You’re not looking at the trees and missing the forest, you have a pine needle in your eye and can’t even see a single tree. I guess the level of slugs suits you. ;)
A lot of people also forget about the later end of the boomers, which along with the early Generation X'ers, tend to me some of the most conservative voters in this country. Generally those born in the 1960's and early 70's. It starts to wane a big with the tail end of the X'ers born in the mid-late 70's (my age) and then goes bigtime left with the Millennials from around 81 onward.
Neither were any of the Kennedys, LBJ, Mario Savio, Saul Alinsky, Betty Friedan, Gloria Steinem, Morris Dees, Huey Newton, Jesse Jackson, John Lennon, James Brown, Marvin Gaye, or Paul Kantner/Grace Slick. Neither were Timothy Leary or Baba Ram Dass or the Maharishi Mahesh Yogi. I don't think Jim Jones was, either -- though David Koresh most certainly was.
Boomers start in 1946. Sandusky was born in 44.
Thanks for posting. Mead nails all the trash of my generation quite accurately.
Personally I don't really think all this "Boomer/gen x, gen Y, clicker" or whatever is really all that helpfull. Like all ways of dividing people up into nice neat little boxes it is a sweeping stereotype approximation anyway. Not all boomers are selfish, not all gen Y's are technophiles. Real people surprise us all the time.
One more thing. As the good book says "there is nothing new under the sun". There have been generation gaps since time began. Every generation blames the one before for all of its problems, and every generation bemoans the shortcomings of the one following. The generations now will fail just as badly as the boomers. Just in different ways :)
I get paid on the 4th Wednesday, is that the day before Thanksgiving?

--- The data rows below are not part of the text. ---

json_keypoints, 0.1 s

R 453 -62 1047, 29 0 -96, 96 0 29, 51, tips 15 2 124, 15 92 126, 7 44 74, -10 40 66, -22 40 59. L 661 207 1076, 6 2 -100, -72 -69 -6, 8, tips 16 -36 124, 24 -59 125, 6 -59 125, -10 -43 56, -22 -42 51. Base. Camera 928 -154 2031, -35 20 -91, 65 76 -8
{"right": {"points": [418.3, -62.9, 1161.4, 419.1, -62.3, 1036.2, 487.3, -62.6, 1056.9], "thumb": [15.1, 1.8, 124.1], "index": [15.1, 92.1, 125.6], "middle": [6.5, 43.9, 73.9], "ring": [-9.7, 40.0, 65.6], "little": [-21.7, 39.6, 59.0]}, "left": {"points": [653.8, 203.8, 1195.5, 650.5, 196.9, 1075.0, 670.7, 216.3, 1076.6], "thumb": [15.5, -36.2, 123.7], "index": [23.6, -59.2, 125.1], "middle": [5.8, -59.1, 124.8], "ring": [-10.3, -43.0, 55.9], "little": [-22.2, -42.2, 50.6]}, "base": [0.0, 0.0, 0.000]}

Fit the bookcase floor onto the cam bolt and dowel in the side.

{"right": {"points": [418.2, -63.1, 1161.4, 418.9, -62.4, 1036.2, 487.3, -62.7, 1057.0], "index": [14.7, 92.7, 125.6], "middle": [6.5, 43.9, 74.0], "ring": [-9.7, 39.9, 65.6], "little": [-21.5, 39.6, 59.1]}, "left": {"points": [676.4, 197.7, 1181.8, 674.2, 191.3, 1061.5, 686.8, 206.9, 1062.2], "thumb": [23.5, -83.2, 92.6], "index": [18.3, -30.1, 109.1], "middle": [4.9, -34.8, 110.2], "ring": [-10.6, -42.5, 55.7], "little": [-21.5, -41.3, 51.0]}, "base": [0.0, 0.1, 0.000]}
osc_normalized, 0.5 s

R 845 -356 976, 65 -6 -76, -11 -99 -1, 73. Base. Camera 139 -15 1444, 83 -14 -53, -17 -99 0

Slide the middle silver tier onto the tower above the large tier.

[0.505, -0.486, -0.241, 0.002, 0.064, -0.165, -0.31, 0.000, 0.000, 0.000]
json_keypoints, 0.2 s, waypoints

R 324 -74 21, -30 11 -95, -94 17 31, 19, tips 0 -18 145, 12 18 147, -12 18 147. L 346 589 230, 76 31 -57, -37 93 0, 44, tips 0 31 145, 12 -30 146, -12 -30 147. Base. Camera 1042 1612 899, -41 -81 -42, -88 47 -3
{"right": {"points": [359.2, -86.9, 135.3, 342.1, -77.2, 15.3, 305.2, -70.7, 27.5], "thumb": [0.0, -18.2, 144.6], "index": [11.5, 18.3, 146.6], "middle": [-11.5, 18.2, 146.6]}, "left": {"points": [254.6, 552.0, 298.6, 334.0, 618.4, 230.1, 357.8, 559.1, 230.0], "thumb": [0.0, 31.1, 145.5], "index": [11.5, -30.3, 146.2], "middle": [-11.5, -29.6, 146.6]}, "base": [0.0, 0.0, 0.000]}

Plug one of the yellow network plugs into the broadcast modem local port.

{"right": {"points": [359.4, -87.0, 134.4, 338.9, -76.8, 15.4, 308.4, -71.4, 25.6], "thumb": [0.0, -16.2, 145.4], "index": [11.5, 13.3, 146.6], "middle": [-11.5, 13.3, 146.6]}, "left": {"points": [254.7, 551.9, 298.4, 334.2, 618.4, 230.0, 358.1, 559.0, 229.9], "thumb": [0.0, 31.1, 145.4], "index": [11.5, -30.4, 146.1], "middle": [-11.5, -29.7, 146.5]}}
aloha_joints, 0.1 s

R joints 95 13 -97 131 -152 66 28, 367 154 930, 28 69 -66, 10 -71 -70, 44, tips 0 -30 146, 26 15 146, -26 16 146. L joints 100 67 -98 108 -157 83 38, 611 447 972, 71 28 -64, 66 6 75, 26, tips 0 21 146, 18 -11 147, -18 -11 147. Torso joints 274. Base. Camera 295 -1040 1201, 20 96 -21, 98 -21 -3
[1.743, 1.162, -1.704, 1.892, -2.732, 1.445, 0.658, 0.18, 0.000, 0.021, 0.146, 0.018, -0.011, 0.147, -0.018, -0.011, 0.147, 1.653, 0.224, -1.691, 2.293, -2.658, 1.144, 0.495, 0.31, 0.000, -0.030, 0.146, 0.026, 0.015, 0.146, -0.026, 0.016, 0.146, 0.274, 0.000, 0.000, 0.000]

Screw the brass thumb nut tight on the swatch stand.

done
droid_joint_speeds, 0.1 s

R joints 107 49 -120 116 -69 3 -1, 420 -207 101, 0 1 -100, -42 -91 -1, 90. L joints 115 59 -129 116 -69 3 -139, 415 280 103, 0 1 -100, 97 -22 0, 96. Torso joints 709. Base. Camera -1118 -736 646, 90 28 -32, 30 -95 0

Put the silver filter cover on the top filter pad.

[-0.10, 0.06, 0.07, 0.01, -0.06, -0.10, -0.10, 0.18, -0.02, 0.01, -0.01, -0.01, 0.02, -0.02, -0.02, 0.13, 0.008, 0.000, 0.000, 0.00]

I used to squander my money on wine, women and song. Now that I'm older I don't drink wine at all, I've been happily married to the same woman since I was a baby and am happy with that arrangement and I can't sing worth a hoot.
I still find uses for my S.S. check though, so all you youngsters out there, keep on working, I'm a greedy old bast*rd.
“The Boomer generation is a faithless one, they embraced the refection of Christ and filled this society with the false hope of the government will fix all. They embraced socialism and made it their God. They embraced the killing of babies, free love, drugs and drunkenhess, and all manner of greed. They hated the innocence of the fifties, and mock it to this day. They rejected any moral compass, but their own-—the rejection of Christianity will not be easy to recover from.”
Words worth repeating.
The man you referred to as proposing the modern withholding scheme was Beardsley Ruml. He was with Macy's, not Monkey Wards.
So far as I can tell, none of the people responsible for the above actions were Boomers.
All planned starting with Woodrow Wilson, a “progressive” another word for communist. They knew the only way to take America down was from within, it has taken a hundred years, no surprise “the chldren of the wicked are more committed than the children of light.”
They have systematically been grinding America down with attacks on the family, the church and education. This moment, this President is their chance at long last to “fundamentality change our nation” and then begin destroying anyone who gets in their way. That is historical, many will die under their form of government.
“Income tax withholding began in 1862 with the withholding of federal employees taxes. “
Lincoln was in many ways the father of modern big government.
“The man you referred to as proposing the modern withholding scheme was Beardsley Ruml. He was with Macy’s, not Monkey Wards.”
That’s the guy. I knew he came from the retail world. Interesting to learn that he was also one of the early proponents of “ functional finance or chartalism”, a practice associated with Keynes.